Hi Shubham,
You can implement a custom stream codec to define your own hashCode logic,
A simple StateFulStreamCodec
is as below. You specify indexes on which you want to compute the hashCode
in constructor of the stream codec,
and while computing hashCode you only use elements at those indexes.
public static class TupleStreamCodec extends
DefaultStatefulStreamCodec<Tuple>
{
private int[] indexes;
public TupleStreamCodec(int[] indexes) {
this.indexes = indexes;
}
@Override
public int getPartition(Tuple tuple)
{
int hashCode = 1;
for (int idx : indexes) {
hashCode = 31 * hashCode + tuple.get(i).hashCode();
}
return hashCode;
}
}
and you can set this stream codec at input port of the Counter operator.

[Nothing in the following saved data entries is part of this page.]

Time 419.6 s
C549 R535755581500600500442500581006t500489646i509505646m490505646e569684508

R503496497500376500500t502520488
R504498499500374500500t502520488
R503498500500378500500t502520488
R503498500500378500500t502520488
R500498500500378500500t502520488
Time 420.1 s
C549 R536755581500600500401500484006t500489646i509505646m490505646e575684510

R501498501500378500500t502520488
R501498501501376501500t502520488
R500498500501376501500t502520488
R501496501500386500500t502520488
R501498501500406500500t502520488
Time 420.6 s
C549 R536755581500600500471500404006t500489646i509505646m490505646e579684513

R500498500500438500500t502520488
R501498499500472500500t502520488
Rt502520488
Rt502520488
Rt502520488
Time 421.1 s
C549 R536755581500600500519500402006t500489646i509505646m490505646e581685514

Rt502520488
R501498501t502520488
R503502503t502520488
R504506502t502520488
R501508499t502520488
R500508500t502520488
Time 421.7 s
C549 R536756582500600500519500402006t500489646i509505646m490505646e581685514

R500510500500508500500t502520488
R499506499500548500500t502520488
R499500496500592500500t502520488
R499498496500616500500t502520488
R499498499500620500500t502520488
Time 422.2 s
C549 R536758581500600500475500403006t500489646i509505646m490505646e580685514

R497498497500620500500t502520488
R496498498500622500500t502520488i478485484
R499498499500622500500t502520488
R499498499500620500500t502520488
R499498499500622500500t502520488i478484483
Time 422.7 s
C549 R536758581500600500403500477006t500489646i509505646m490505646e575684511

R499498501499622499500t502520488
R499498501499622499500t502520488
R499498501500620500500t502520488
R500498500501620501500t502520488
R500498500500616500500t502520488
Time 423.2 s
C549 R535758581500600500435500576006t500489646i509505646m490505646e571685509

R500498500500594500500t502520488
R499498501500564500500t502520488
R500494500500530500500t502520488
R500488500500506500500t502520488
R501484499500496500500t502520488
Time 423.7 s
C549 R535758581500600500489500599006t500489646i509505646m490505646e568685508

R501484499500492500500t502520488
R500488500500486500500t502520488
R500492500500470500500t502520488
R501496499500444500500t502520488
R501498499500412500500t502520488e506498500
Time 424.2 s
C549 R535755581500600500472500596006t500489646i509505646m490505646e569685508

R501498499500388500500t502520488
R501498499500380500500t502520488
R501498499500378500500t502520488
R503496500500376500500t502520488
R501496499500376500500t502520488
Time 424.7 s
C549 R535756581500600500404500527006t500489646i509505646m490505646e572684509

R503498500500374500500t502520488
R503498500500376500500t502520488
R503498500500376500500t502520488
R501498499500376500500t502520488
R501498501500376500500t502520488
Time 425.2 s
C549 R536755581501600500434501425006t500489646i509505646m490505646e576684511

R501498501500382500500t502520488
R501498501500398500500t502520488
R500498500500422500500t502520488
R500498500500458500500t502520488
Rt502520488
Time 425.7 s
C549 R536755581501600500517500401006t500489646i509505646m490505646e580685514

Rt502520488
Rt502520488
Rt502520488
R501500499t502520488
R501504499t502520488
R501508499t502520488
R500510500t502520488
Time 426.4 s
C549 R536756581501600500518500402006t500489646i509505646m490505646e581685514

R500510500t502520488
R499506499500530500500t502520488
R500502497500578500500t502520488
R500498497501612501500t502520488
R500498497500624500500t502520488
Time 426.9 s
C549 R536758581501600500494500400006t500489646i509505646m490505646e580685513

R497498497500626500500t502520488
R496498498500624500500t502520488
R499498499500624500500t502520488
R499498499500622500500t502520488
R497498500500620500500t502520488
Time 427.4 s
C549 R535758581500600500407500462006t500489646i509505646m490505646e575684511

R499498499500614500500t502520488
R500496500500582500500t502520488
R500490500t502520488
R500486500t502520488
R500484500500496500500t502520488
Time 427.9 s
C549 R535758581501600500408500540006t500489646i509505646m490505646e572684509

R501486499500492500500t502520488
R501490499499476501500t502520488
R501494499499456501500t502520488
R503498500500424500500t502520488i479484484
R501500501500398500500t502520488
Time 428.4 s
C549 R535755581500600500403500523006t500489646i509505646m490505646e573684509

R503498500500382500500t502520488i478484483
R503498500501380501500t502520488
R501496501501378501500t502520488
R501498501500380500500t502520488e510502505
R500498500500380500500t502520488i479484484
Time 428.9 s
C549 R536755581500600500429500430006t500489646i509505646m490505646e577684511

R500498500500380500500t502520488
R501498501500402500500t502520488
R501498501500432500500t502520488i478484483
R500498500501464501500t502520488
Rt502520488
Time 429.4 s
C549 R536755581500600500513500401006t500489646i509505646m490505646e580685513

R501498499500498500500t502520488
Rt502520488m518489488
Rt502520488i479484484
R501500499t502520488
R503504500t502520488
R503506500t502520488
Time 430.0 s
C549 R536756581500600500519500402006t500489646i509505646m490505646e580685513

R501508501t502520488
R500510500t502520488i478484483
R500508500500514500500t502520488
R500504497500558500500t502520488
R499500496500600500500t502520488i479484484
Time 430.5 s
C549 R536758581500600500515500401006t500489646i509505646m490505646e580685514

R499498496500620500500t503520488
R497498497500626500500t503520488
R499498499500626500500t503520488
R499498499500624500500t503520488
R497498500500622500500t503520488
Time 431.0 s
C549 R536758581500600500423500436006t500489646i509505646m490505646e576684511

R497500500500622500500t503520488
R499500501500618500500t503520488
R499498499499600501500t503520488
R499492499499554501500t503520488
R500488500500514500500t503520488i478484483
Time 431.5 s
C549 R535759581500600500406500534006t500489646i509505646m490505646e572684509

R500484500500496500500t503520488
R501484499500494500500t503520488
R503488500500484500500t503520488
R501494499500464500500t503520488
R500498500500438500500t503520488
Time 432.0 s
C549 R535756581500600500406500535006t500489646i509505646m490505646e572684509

dag.setInputPortAttribute(counter.inport,
Context.PortContext.STREAM_CODEC, new TupleStreamCodec(new int[] {0} ));
// partition based on first element
Note : This is sample implementation, does not handle out of index and
other errors :)
- Tushar.
On Mon, Feb 8, 2016 at 3:42 PM, Shubham Pathak <[email protected]>
wrote:
> Hi,
>
> I need some suggestions / pointers related to defining a custom
> partitioner.
>
> The operators in my application process a custom tuple class ( lets call it
> TUPLE) . This data type has a single field ArrayList.. So each tuple
> represents a list of values.
>
> For a typical word count problem, my dag would be
>
> WordGenerator -> <STRING> -> Tokenizer -> <TUPLE> -> Counter -> <TUPLE> ->
> Console
>
> and if i were to use TUPLE, tokenizer will emit TUPLE that contains array
> list with contents <word,count>
>
> Now i wish to partition Counter and each instance should receive all tuples
> containing same word.
>
> I know that by default , hashCode() method of custom tuple class would be
> used , but in my case custom tuple class is an arrayList and i wish to
> specify that hashCode must be done on just the first field in ArrayList. In
> a generic case it could also be on multiple fields in array list.
>
> Do we have any examples that i could refer to ?
>
> Also can this be done at application level by setting an attribute ?
>
> Thanks,
> Shubham
>